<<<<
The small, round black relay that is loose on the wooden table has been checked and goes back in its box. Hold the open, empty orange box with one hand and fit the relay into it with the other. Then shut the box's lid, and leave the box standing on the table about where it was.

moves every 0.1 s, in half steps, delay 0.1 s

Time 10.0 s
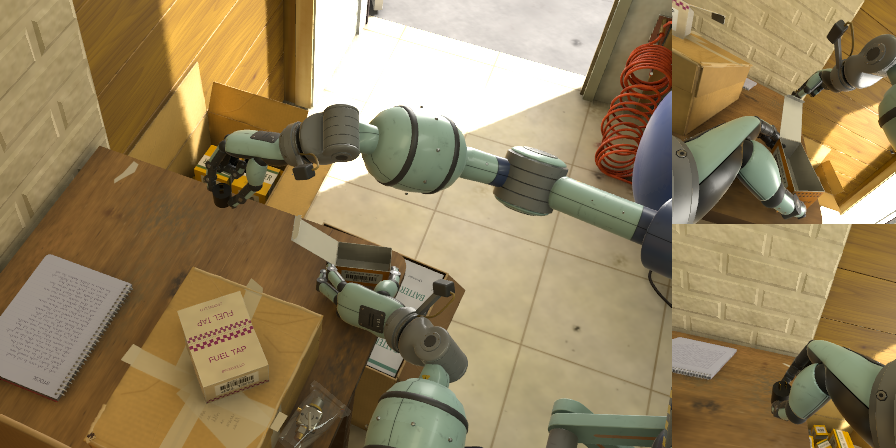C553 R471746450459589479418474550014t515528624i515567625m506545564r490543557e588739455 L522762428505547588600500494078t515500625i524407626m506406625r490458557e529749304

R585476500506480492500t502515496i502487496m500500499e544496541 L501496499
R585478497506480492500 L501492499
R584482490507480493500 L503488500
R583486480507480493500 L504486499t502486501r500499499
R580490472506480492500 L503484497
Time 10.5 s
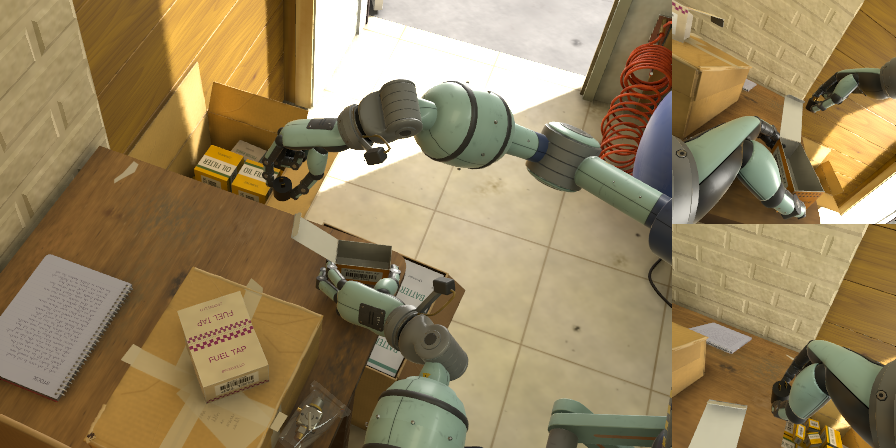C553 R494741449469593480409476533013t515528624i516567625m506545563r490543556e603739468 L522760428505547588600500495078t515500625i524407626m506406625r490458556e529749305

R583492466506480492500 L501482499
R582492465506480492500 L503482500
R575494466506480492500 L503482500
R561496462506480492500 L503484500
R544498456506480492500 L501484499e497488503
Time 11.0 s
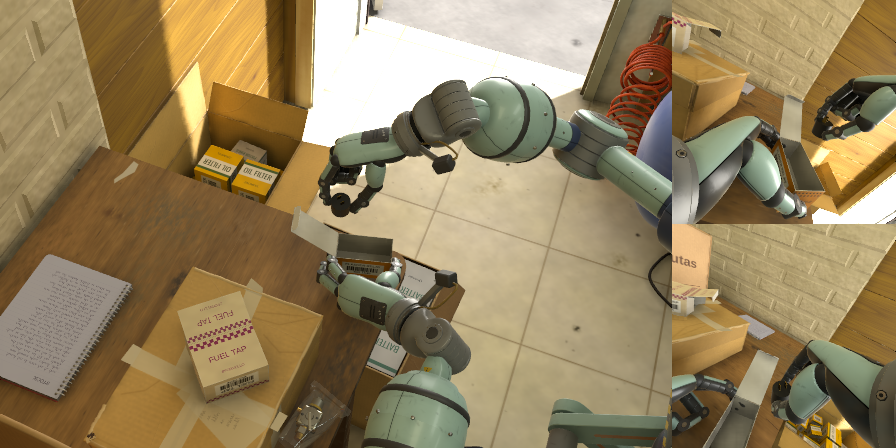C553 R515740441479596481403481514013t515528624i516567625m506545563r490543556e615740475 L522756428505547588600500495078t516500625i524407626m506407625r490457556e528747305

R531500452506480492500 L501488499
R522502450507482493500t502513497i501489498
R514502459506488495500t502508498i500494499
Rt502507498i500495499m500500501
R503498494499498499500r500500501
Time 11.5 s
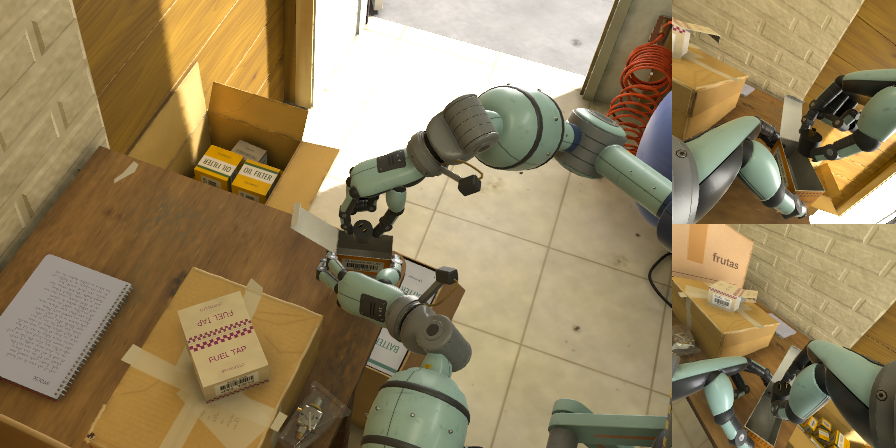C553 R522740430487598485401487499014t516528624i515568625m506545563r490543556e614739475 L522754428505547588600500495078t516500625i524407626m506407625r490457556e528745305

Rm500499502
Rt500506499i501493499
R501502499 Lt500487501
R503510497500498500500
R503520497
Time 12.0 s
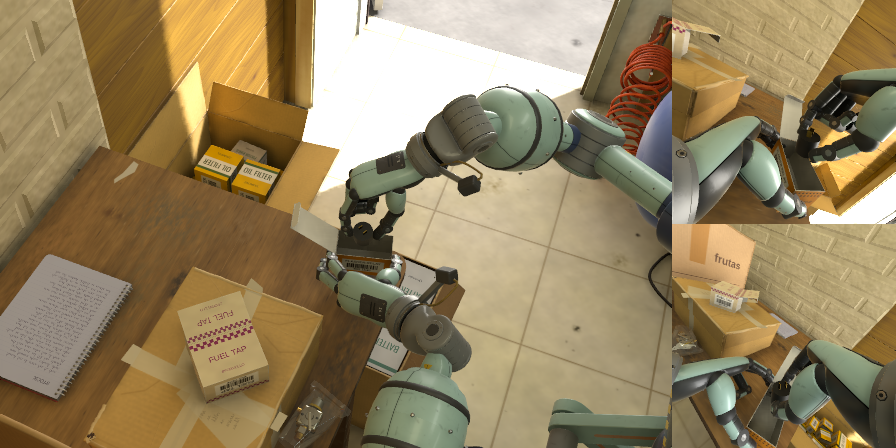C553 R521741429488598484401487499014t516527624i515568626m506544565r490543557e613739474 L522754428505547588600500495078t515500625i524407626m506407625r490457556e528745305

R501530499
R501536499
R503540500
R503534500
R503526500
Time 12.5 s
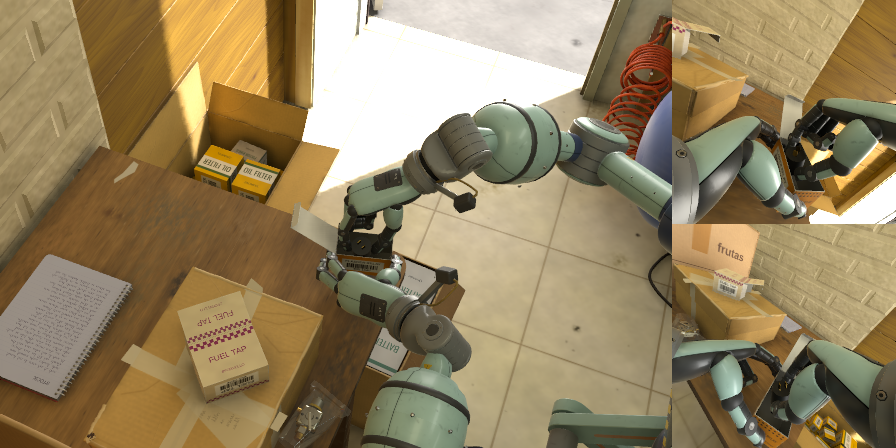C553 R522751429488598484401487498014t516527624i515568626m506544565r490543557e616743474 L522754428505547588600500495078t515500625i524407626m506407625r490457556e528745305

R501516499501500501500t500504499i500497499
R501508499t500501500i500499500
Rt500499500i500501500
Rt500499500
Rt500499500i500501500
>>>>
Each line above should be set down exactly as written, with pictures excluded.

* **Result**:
The small, round black relay that is loose on the wooden table has been checked and goes back in its box. Hold the open, empty orange box with one hand and fit the relay into it with the other. Then shut the box's lid, and leave the box standing on the table about where it was.

moves every 0.1 s, in half steps, delay 0.1 s

Time 10.0 s
C553 R471746450459589479418474550014t515528624i515567625m506545564r490543557e588739455 L522762428505547588600500494078t515500625i524407626m506406625r490458557e529749304

R585476500506480492500t502515496i502487496m500500499e544496541 L501496499
R585478497506480492500 L501492499
R584482490507480493500 L503488500
R583486480507480493500 L504486499t502486501r500499499
R580490472506480492500 L503484497
Time 10.5 s
C553 R494741449469593480409476533013t515528624i516567625m506545563r490543556e603739468 L522760428505547588600500495078t515500625i524407626m506406625r490458556e529749305

R583492466506480492500 L501482499
R582492465506480492500 L503482500
R575494466506480492500 L503482500
R561496462506480492500 L503484500
R544498456506480492500 L501484499e497488503
Time 11.0 s
C553 R515740441479596481403481514013t515528624i516567625m506545563r490543556e615740475 L522756428505547588600500495078t516500625i524407626m506407625r490457556e528747305

R531500452506480492500 L501488499
R522502450507482493500t502513497i501489498
R514502459506488495500t502508498i500494499
Rt502507498i500495499m500500501
R503498494499498499500r500500501
Time 11.5 s
C553 R522740430487598485401487499014t516528624i515568625m506545563r490543556e614739475 L522754428505547588600500495078t516500625i524407626m506407625r490457556e528745305

Rm500499502
Rt500506499i501493499
R501502499 Lt500487501
R503510497500498500500
R503520497
Time 12.0 s
C553 R521741429488598484401487499014t516527624i515568626m506544565r490543557e613739474 L522754428505547588600500495078t515500625i524407626m506407625r490457556e528745305

R501530499
R501536499
R503540500
R503534500
R503526500
Time 12.5 s
C553 R522751429488598484401487498014t516527624i515568626m506544565r490543557e616743474 L522754428505547588600500495078t515500625i524407626m506407625r490457556e528745305

R501516499501500501500t500504499i500497499
R501508499t500501500i500499500
Rt500499500i500501500
Rt500499500
Rt500499500i500501500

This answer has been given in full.